Le G7 condamne avec la dernière énergie les blocages récurrents des virements des cotisations syndicales visant à asphyxier les syndicats. Le G7 condamne ces actes ignobles et exige le retour à l’orthodoxie dans les meilleurs délais et l’arrêt systématique du détournement des cotisations des militants des syndicats.
Le G7 déplore également la léthargie notée au niveau du dispositif de dialogue social qui en sa qualité de témoin lors de la signature du protocole doit obligatoirement jouer sa partition pour amener le Gouvernement à respecter ses engagements afin d’anticiper sur les crises évitables qui pourraient survenir dans le système éducatif. Le G7 rappelle au Ministère de l’Education nationale que la démarche inclusive et participative doit être de mise pour impliquer les syndicats représentatifs dans toutes les décisions prises dans le secteur de l’Education et de la Formation. Le G7 précise à toutes les parties prenantes de l’Ecole sénégalaise que la stabilité de l’année scolaire précédente procède tout simplement de la capacité de résilience et de l’engagement patriotique des syndicats".

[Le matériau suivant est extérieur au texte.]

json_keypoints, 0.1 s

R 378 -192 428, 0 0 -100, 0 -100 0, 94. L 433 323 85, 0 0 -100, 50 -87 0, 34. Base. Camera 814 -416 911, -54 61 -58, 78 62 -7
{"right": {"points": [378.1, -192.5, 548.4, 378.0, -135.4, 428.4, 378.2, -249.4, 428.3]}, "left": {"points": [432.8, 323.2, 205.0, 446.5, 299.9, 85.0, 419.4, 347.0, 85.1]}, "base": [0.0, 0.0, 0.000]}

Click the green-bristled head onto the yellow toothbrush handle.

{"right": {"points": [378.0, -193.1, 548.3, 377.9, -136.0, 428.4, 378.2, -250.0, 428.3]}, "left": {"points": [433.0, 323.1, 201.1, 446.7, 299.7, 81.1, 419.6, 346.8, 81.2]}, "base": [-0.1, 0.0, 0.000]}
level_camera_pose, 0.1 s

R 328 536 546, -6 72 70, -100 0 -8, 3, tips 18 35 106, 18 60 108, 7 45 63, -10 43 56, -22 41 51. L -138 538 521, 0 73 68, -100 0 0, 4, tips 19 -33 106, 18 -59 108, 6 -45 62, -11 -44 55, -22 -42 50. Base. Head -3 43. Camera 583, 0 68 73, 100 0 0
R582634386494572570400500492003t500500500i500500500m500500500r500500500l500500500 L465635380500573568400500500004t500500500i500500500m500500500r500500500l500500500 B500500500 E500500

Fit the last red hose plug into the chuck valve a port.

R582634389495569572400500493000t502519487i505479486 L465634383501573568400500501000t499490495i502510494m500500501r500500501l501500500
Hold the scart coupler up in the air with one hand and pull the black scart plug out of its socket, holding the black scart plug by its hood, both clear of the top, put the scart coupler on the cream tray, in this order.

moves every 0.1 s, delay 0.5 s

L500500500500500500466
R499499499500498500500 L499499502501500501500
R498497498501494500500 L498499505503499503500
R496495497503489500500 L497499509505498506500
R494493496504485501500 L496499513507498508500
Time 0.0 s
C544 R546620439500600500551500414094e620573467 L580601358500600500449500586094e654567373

Et d'enfoncer le clou. " Face au dilatoire continu et au manque de volonté manifeste du gouvernement, à la confusion des priorités et à certaines mesures cosmétiques prises lors de la rencontre du 27 novembre 2025, le G7 s’engage à porter le combat face à cette tergiversation du Gouvernement dans le cadre de la mise en œuvre des accords. Les enseignants ont fini de consentir des sacrifices énormes et exigent en bon droit la satisfaction légitime de leurs attentes".
Et pour amener le Gouvernement du Sénégal à satisfaire sans délai les préoccupations fortes de la partie syndicale portant sur la signature des décrets pour la révision du statut des décisionnaires, la correction du système de rémunération, l’arrêt de la surimposition des rappels, le parachèvement de la formation diplômante des enseignants, " les syndicats décrètent le deuxième plan d’actions suivant :
- une conférence de presse du G 7 le lundi 12 janvier 2026 à 10 h ; - un débrayage le mardi 13 janvier 2026 à partir de 09 h ;
- une grève totale le mercredi 14 janvier 2026 ; un débrayage à 9 h suivi d’une marche nationale le jeudi 22 janvier 2026 à Thiès; et une grève totale vendredi 23 janvier 2026. Nous appelons tous les enseignants du Sénégal à la mobilisation et au strict respect du mot d’ordre pour faire face au dilatoire".